The latest firmware would be: https://codeload.github.com/Hexxeh/rpi-firmware/legacy.zip/HEAD

If you open the zip file and copy the files (excluding the directories modules and vc) onto the sdcard (e.g. in windows) then you will probably be able to boot again.

Using a Pi2 for these tests would be easier.

Ruler2112 commented 8 years ago

Yeah - I slid the card into a reader and connected it to a linux box. Found that partition 6 contained the files from /boot, so I copied the contents of sdb6 from the clean-install card to the reverted one & it now boots as it did.

I was given The Look when I asked my boss if I could take down another display to troubleshoot this. (Really can't say I didn't expect this...)

At this point, I think I'm just going to code around the problem & deal with the negative aspects of doing so. :(

tghewett commented 8 years ago

I originally created this report.

I am possibly picking up cigarette ends regarding this conversation (I have not read it from start to end in detail) but (Ruler2112) if you are have crashing / hanging problems with a RP3 this very often is caused by power supply issues rather than anything else, especially when the CPU is loaded. I had this with a RP3 and used a more gutsy PSU which solved the problem.

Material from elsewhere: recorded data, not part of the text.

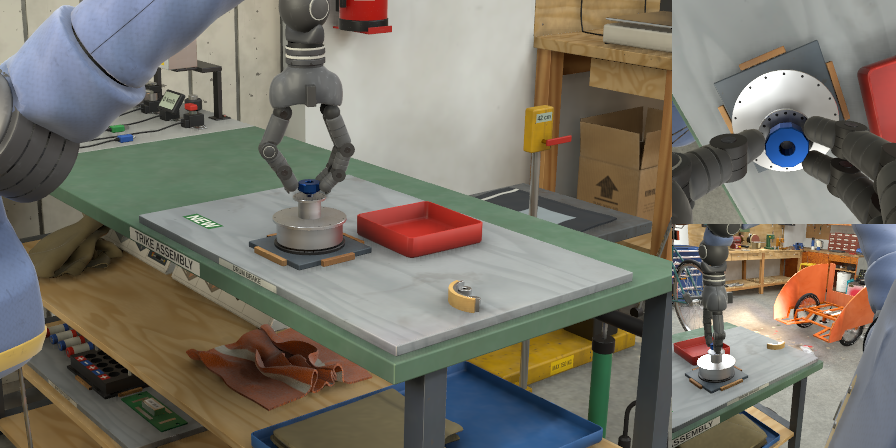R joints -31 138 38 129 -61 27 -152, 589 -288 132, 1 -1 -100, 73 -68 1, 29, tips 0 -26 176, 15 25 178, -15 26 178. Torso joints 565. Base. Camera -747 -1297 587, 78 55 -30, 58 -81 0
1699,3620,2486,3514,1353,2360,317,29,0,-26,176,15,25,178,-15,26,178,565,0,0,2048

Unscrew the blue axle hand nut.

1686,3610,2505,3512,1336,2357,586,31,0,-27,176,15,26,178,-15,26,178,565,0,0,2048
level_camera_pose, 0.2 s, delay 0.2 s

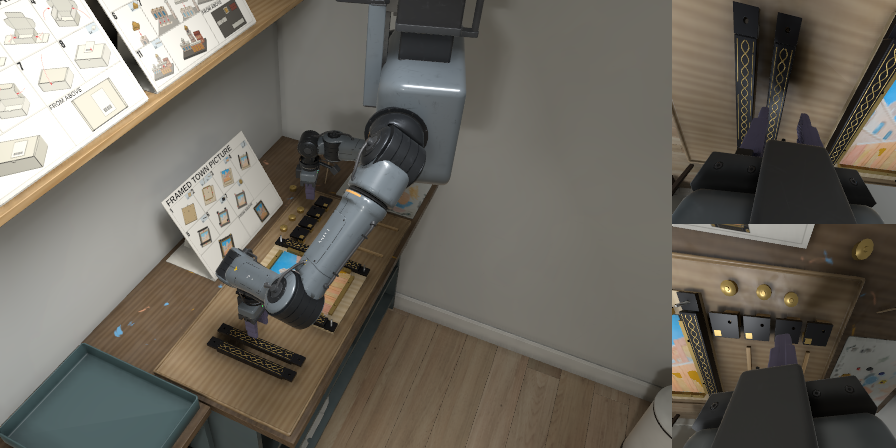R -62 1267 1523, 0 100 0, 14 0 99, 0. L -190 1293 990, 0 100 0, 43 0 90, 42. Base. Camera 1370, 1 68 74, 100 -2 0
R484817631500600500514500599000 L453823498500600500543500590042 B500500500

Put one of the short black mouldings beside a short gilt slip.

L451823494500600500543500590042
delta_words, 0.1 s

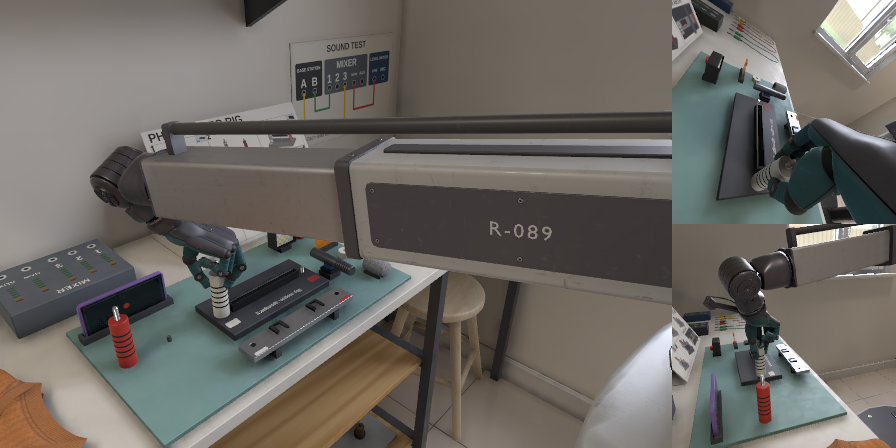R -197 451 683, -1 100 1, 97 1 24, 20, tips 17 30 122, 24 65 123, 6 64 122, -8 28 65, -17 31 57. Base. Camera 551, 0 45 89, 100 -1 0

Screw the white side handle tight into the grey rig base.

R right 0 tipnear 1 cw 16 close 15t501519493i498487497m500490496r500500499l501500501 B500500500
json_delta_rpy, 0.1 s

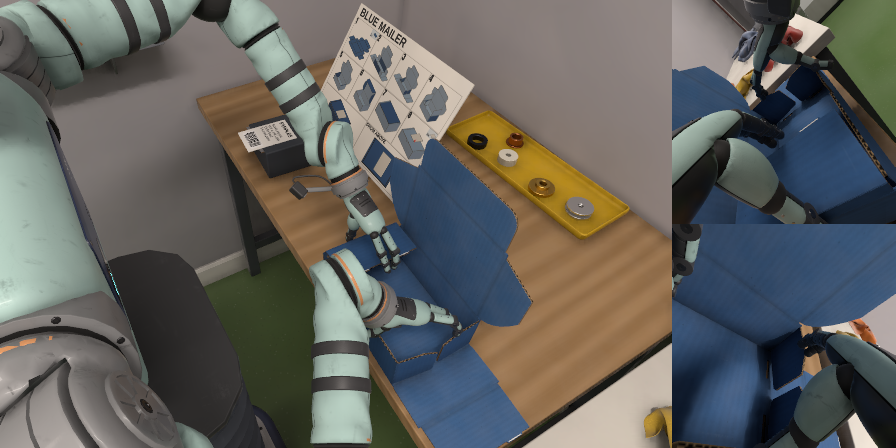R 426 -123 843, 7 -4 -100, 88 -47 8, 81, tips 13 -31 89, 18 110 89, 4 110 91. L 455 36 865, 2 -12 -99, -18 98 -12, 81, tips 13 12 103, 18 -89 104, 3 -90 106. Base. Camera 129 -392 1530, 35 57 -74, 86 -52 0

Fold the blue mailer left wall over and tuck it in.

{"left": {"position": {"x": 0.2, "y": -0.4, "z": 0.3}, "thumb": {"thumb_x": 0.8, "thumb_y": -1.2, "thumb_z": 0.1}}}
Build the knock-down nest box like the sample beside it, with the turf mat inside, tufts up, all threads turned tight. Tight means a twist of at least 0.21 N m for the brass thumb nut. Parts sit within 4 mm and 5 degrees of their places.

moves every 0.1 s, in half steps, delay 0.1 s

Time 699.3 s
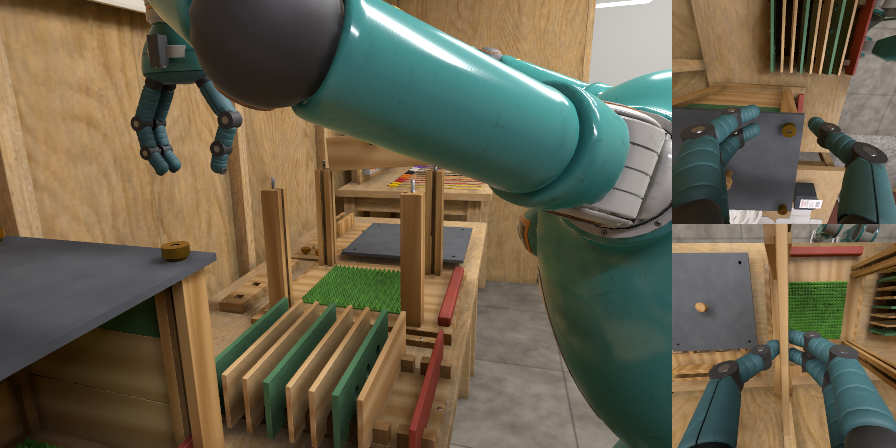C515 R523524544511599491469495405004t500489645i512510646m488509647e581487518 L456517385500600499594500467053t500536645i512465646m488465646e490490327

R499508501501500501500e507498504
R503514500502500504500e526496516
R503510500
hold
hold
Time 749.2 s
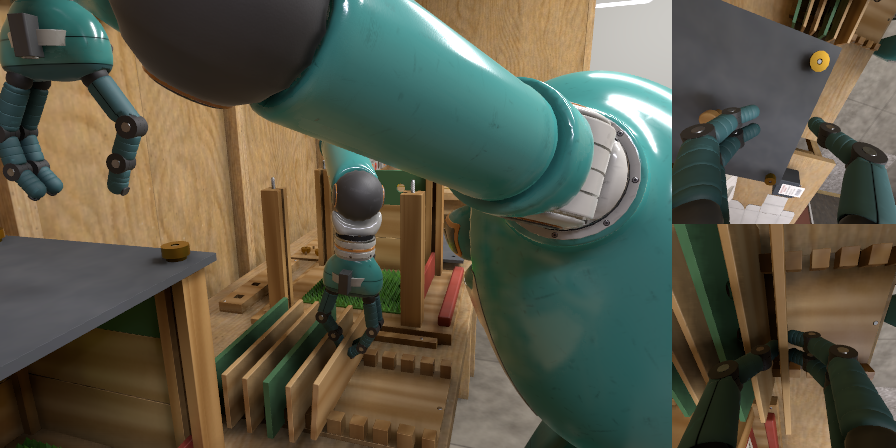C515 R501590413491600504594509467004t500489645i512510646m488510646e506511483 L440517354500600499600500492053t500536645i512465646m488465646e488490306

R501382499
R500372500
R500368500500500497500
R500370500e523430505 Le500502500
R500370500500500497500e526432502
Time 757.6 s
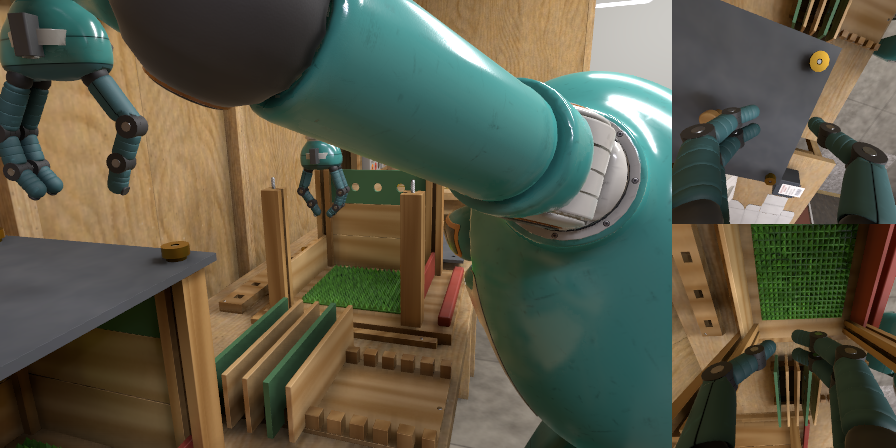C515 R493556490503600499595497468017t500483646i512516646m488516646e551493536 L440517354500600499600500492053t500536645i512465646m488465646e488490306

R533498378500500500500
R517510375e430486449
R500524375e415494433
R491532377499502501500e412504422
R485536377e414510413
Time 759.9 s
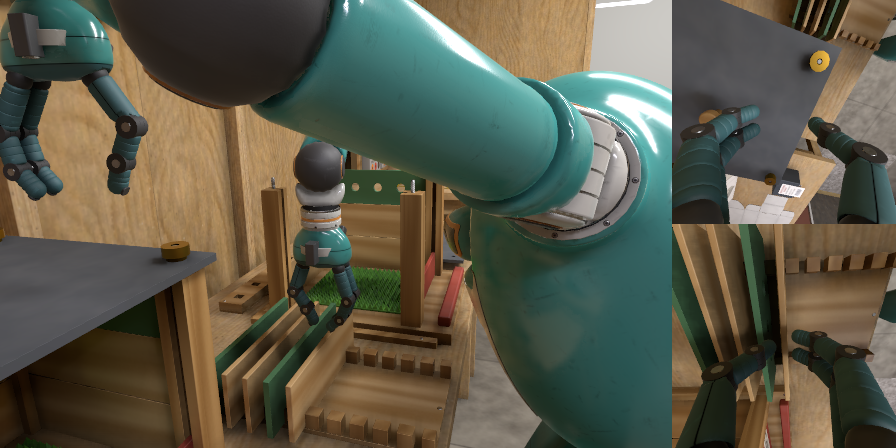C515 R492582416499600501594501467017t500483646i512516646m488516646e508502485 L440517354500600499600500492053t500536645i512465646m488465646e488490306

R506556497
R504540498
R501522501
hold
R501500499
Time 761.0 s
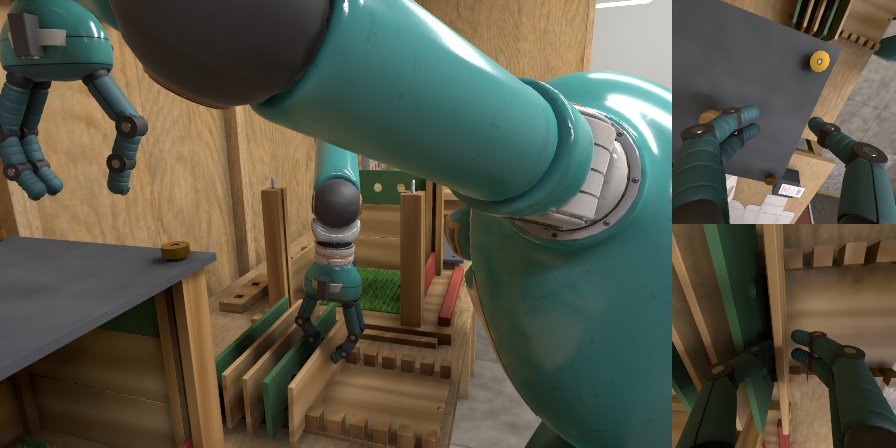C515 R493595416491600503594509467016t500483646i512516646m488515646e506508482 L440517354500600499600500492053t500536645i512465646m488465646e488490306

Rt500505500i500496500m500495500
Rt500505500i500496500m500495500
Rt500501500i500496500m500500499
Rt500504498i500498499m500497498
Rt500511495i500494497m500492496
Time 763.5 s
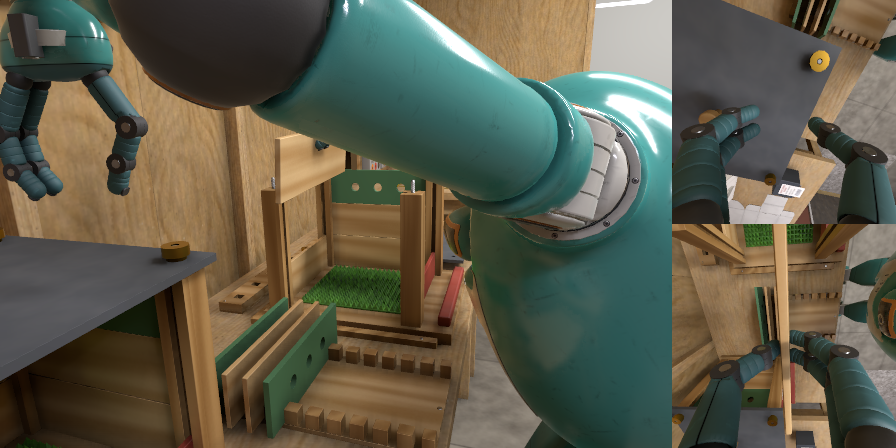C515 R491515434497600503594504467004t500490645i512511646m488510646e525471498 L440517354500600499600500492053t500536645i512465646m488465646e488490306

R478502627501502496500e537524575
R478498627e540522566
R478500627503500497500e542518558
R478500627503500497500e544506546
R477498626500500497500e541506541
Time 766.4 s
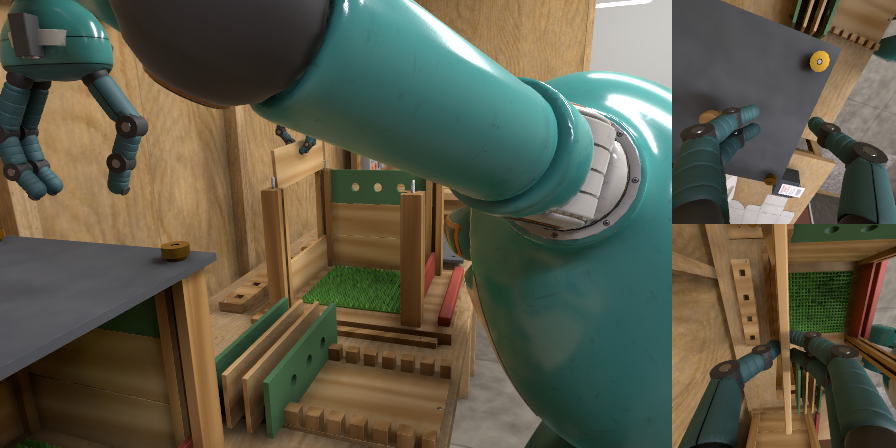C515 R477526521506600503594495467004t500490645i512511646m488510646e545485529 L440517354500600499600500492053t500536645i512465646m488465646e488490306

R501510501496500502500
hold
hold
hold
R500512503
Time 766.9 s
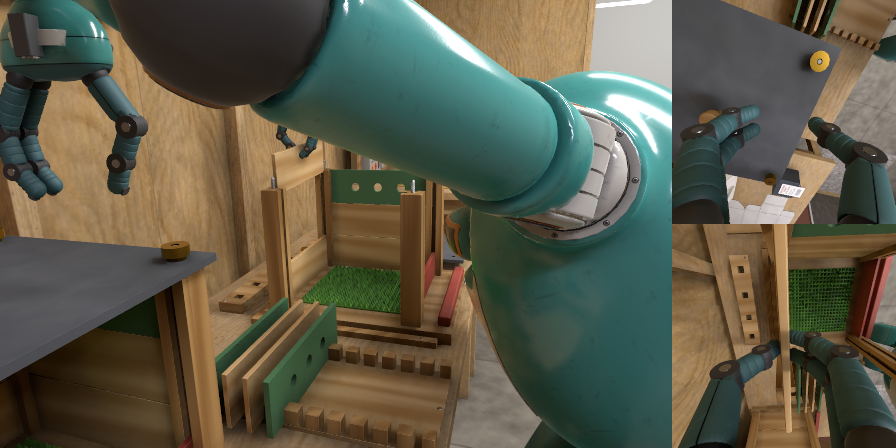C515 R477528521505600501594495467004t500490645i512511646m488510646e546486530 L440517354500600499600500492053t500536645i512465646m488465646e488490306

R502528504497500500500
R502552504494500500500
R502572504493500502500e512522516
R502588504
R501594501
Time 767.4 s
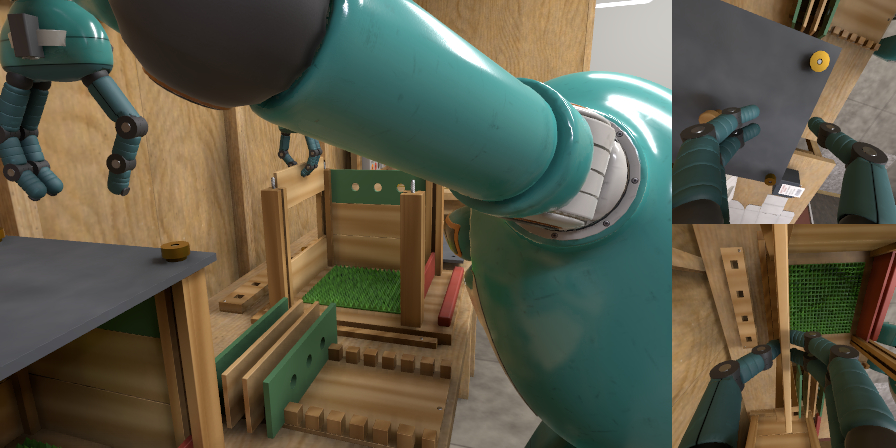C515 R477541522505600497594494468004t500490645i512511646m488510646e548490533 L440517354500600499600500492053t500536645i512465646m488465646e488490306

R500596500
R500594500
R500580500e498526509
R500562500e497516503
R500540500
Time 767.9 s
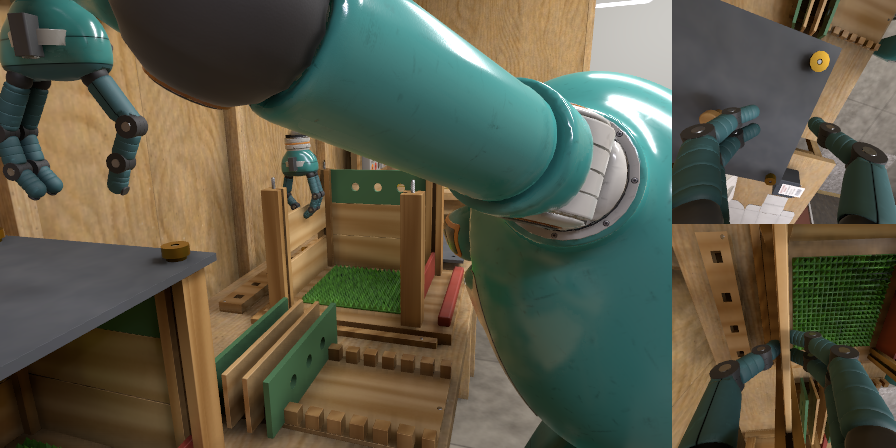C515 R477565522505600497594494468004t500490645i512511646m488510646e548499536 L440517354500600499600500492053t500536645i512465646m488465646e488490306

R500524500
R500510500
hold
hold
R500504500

Ruler2112 commented 8 years ago

Thanks for the input tghewett. I've tried three separate PSUs, all of which came with the Pi 3s. I can make it lock by running the tvservice --dumpedid command line, which is pretty clear that something in it is causing the problem. Plus, I've loaded the CPU harder than it is when simply pulling EDID information & it's been fine. (I wish it were just a PSU though!)

In your original post, you said older versions of firmware did not have this problem. Do you remember what version of the firmware you found did not have the problem and if it was on a Pi 2 or 3?

tghewett commented 8 years ago

Do you remember what version of the firmware you found did not have the problem and if it was on a Pi 2 or 3?

The firmware I was originally using was based on an Arch Linux download from raspberry.org, no longer listed there, albeit with the kernel and modules updated to support the more recent RP models. It still works fine with the newer RP0 and RP3 models so I'm not motivated to find the point at which the problem started, I don't need the newest firmware in this circumstance. The issue issue is reported just as a contribution to the RP community, it might have been easily found, maybe not. When the problem did happen it made no difference which RP model the firmware was running on.

BTW the whole computer was never hung, just BCM commands on the HDMI interface.

popcornmix commented 8 years ago

If the firmware works with Pi3 then it must be quite recent (from around February 2016).